A degree was the next step – but Illustration is a trendy subject and Kingston University, her first choice, turned her down because the course was oversubscribed. That was a setback, but she was quite determined that Kingston was where she was going. “Nowhere else inspired me so much… the enthusiasm… the standard of work, the high standard from the graduates.” She emailed the course director constantly, reminding him that she was still there, reminding him that she didn’t want to go anywhere else, that she would carry on reapplying until they accepted her. She got the place she’d set her heart on.

That persistence, that commitment, is typical of Lindsey. Today she’s a delightful mixture of quirky artist and hard-headed businesswoman. A short internship at the Association of Illustrators taught her the importance of commercial acumen, so when she finished her course, in 2010, she bought a mailing list of art directors and buyers – “expensive, but an investment” – and set about getting her name known. The course, which she loved (“just loved…” she beams) had been “intense and critical”, so it was a pleasure to start getting positive reinforcement from agencies who liked her work, and then to be recruited by The Artworks Illustration Agency to their Startworks programme which mentors new graduates. That was a huge bonus. “My visual style wasn’t coherent,” she says, “and my portfolio was mismatched.” Not any more.

The same agency still represents her, and has put her in touch with an array of interesting clients.

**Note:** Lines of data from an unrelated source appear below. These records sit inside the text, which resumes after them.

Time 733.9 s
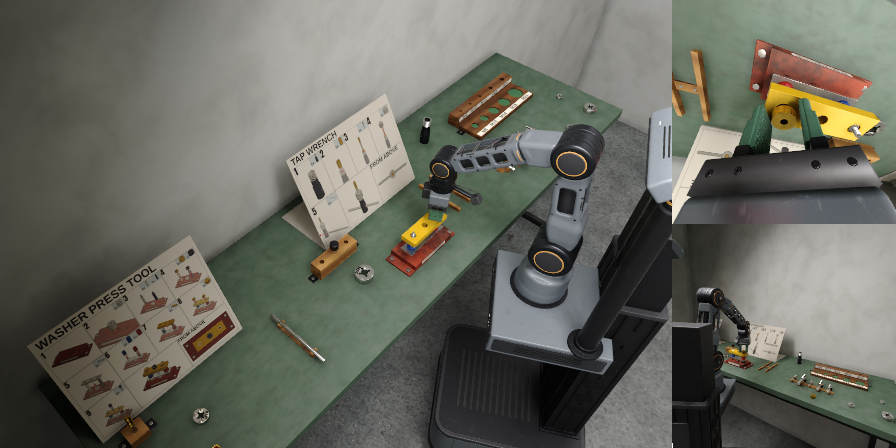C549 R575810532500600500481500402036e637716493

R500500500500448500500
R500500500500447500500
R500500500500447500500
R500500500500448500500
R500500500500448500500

She embraces the varied challenges with, I think, the same steadfastness that she demonstrated in pursuing that university place at Kingston. She enjoys the constraints of a complicated brief, enjoys balancing the artistic vision and the commercial reality. Her first job via Artworks was to illustrate packaging for curry powder. “Not big budget,” she admits, “but good experience.”

While there is, of course, the usual freelancer’s workflow problem (“flood or famine”, Lindsey says, cheerfully adding, “In June last year I had five jobs at once…”) every job is different and she definitely relishes this. “I get bored quite easily, and this keeps me entertained… and you can always improve, and progress. That’s very appealing.”

detail from Prague

I’d like to be able to report that her incredibly intense work is all produced by hand, but although she begins with a pencil drawing or sketch she then scans that into Photoshop and works with innumerable layers and files to create the final piece. She still draws for pleasure, though (the impression of Prague, right, was produced for the fun of it after a recent weekend trip. “I like wonky lines and a lot of detail,” she says, which doesn’t even begin to hint at the systematic level of complexity she employs to turn the original idea into the finished article. It’s no surprise to learn that she looks at the illustrations before the features in every magazine or paper she picks up.

Her inspiration is wide-ranging – Victorian patterns, handwriting, vintage ephemera – and the artists she admires are just as varied. German Olaf Hajek gets the thumbs up for creating work that he likes, but that others want to buy into; “his work is not commercial,” Lindsey explains, “but its application is.” Hajek’s style has a strong element of magic realism – “portraits with flowers coming out of the hair” – and while Lindsey’s pieces are perhaps more straightforward, it’s easy to see Hajek’s influence. Londoner Clare Mallison (whose drawings accompany the Dinner Tonight column in The Times every day) is another favourite; Lindsey admires Mallison’s penmanship, and her vivid hand-rendering. Then there’s David Sparshott, also a Londoner, whose work has recently appeared in the New York Times… “He’s very traditional,” Lindsey says admiringly. “You can see his passion for drawing just by looking at his work.”